土くれのフーケなどに遅れをとることはあるまい。
コルベールが興奮した調子で、後を引き取った。
「そうですぞ!なにせ、彼はイーヴァ……」
オスマンは慌ててコルベールの口を押さえた。
「むぐ!はぁ!いえ、なんでもありません!はい!」
教師たちはすっかり黙ってしまった。
オスマンは威厳のある声で言った。
「この4人に勝てるという者がいるなら、前に一歩出たまえ」
誰もいなかった。
オスマンは4人に向き直った。
「魔法学院は、諸君らの努力と貴族の義務に期待する。
ルイズとタバサとキュルケは、真顔になって直立した。
「「「杖にかけて!」」」
同時に唱和する。
それからスカートの裾をつまみ、恭しく礼をする。
ウルキオラは相変わらずポケットに手を突っ込んだまま無表情である。
「では、馬車を用意しよう。それで向かうのじゃ。魔法は目的地に着くまで温存したまえ。ミス・ロングビル」
「はい。オールド・オスマン」
「彼女たちを手伝ってやってくれ」
ミス・ロングビルは頭を下げた。
「もとよりそのつもりですわ」
ウルキオラはミス・ロングビルを見た。
ウルキオラの視線に気づかずに、ドアノブに手をかける。
(警戒しておいて損はないか…)
4人はミス・ロングビルを案内役に、早速出発した。
馬車といっても、屋根ナシの荷車のような馬車であった。
襲われたとき、すぐに外に飛び出せるほうがいいということで、このような馬車にしたのである。
ミス・ロングビルが御者を買って出た。
キュルケが黙々と手綱を握る彼女に話しかけた。
「ミス・ロングビル……、手綱なんて付き人にやらせればいいじゃないですか」
ミス・ロングビルは、にっこり笑った。
「いいのです。
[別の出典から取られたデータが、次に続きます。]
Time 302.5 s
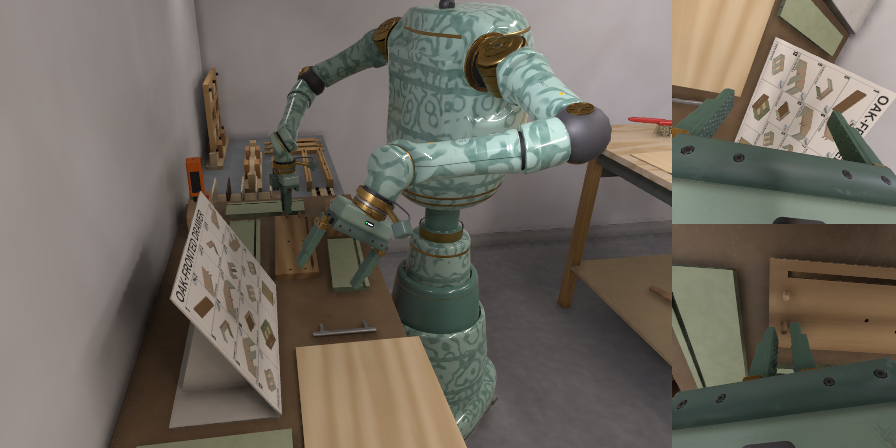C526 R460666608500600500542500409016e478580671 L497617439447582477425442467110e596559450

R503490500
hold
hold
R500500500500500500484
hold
わたくしは貴族の名をなくした者ですから」
キュルケはきょとんとした。
「だって、あなたはオールド・オスマンの秘書なのでしょう」
「ええ、でも、オールド・オスマンは貴族や平民だということに、あまり拘らない人ですから」
「差し支えなければ、事情をお聞かせ願いたいわ」
ミス・ロングビルは優しい微笑みを浮かべた。
それは言いたくないのだろう。
「いいじゃないの。教えてくださいな」
キュルケは興味津々といった顔で、御者台に座ったミス・ロングビルににじり寄る。
ルイズはその肩を掴んだ。
キュルケは振り返ると、ルイズを睨みつけた。